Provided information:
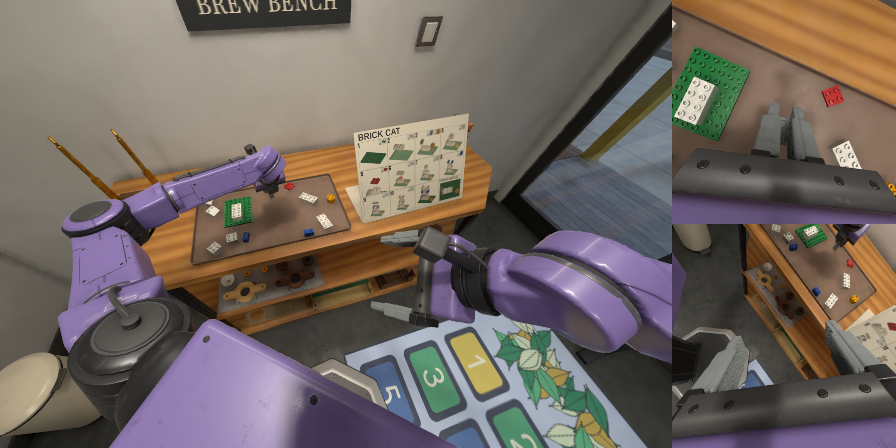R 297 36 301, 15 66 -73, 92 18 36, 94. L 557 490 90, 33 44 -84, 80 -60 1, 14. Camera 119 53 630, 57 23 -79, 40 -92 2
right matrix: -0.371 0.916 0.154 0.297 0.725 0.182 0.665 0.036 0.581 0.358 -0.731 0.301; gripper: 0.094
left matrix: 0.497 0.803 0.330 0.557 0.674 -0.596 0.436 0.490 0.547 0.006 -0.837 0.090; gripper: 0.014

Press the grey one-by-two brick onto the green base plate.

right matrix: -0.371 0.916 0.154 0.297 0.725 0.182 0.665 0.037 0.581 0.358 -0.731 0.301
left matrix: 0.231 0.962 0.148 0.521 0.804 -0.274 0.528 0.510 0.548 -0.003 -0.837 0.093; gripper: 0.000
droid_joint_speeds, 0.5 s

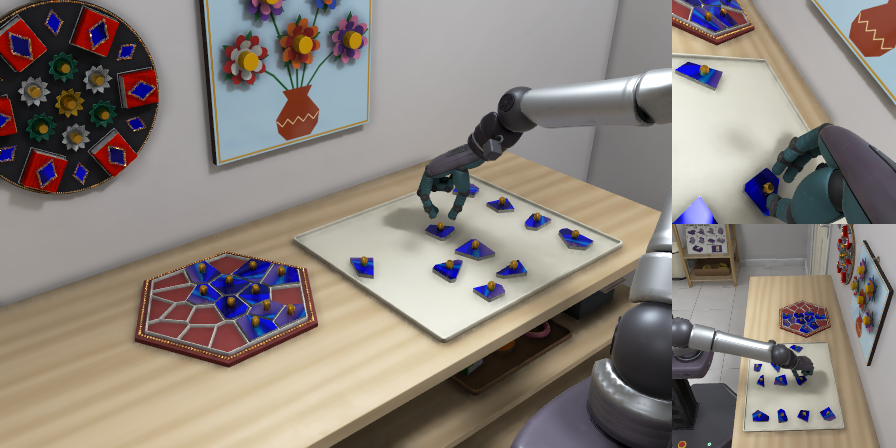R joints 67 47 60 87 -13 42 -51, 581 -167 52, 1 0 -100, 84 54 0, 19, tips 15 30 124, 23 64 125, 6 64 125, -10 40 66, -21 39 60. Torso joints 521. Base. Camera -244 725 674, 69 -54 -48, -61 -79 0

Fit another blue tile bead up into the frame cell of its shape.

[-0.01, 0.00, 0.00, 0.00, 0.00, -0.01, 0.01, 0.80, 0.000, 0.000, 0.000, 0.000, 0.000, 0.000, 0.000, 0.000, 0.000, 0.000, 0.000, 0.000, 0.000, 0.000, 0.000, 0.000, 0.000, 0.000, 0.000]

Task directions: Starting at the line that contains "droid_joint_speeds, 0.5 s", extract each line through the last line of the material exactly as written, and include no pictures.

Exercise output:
droid_joint_speeds, 0.5 s

R joints 67 47 60 87 -13 42 -51, 581 -167 52, 1 0 -100, 84 54 0, 19, tips 15 30 124, 23 64 125, 6 64 125, -10 40 66, -21 39 60. Torso joints 521. Base. Camera -244 725 674, 69 -54 -48, -61 -79 0

Fit another blue tile bead up into the frame cell of its shape.

[-0.01, 0.00, 0.00, 0.00, 0.00, -0.01, 0.01, 0.80, 0.000, 0.000, 0.000, 0.000, 0.000, 0.000, 0.000, 0.000, 0.000, 0.000, 0.000, 0.000, 0.000, 0.000, 0.000, 0.000, 0.000, 0.000, 0.000]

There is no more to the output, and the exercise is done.